This time, the test program compiles and runs without error. I assume you understand what reference-counting is, so I'll skip that lecture, but the copyctors-scoped example in the gitcast shows that now modifying one of the data fields modifies both, as they are both pointing to the same int. If you really need to be able to modify the two fields independently, you'll have to bite the bullet and do a deep copy. If you're worried about people triggering this expensive operation by accident, you could always make your class noncopyable and write a static deepCopy method, or even make your copy ctor do a shallow copy and zero all the pointers, but whatever you do, don't do what the author of this library did and write (or allow to be generated) a broken copy ctor.
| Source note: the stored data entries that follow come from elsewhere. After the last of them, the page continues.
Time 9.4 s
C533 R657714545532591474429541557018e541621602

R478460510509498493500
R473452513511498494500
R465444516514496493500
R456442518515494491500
Notice how, in both examples using smart pointers, the class definition is simpler and shorter than the original, and less bug-prone. Smart pointers allow you to think once about what it means to copy your object and who is responsible for it, and then forget. You don't have to keep chasing round ownership flags like you did in C. You don't have to worry about large structures being left in memory or holding locks, or inappropriate referent sharing, like you do in environments with garbage collection as the only mechanism for lifetime control and inflexible reference semantics. You don't even have to remember to delete your heap objects. And future maintainers of your code will be able to tell what your intention was and how they can avoid introducing bugs, without having to draw a diagram. Using smart pointers is so easy, and makes your life (and the lives of people who have to touch your code) so much easier, that there's no excuse for writing classes you have to pussyfoot around to avoid crashing your program.


Last modified: Sat Mar 8 09:53:54 2008